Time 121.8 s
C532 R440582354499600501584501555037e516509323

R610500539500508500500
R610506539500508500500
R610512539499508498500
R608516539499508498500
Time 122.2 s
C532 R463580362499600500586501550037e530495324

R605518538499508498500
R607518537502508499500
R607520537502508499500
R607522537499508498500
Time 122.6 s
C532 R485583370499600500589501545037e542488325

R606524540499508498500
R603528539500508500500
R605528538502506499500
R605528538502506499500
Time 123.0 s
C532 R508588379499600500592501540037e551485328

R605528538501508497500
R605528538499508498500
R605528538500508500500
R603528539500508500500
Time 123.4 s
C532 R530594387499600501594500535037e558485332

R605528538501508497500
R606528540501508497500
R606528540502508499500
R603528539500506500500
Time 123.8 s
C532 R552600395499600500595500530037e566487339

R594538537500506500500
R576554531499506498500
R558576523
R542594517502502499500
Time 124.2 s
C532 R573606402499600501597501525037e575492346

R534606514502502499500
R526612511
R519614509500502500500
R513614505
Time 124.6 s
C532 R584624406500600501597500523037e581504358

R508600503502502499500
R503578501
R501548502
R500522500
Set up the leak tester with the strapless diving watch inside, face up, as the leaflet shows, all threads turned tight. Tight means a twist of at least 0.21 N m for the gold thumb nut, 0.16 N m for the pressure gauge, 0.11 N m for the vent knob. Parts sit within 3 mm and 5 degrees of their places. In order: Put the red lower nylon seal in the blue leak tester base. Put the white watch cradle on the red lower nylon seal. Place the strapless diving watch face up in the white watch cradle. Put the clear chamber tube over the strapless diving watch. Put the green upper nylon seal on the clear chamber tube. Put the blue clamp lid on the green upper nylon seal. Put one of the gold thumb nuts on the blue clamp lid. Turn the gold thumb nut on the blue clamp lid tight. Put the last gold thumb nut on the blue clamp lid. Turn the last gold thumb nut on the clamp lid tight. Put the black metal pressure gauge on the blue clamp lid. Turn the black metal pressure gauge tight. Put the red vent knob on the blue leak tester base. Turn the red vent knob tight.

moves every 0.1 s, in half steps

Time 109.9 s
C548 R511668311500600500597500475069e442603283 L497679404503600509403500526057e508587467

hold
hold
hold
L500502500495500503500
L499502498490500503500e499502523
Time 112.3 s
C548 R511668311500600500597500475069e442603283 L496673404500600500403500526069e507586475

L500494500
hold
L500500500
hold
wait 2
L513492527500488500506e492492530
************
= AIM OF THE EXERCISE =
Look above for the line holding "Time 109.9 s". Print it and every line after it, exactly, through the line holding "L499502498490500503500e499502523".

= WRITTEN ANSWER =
Time 109.9 s
C548 R511668311500600500597500475069e442603283 L497679404503600509403500526057e508587467

hold
hold
hold
L500502500495500503500
L499502498490500503500e499502523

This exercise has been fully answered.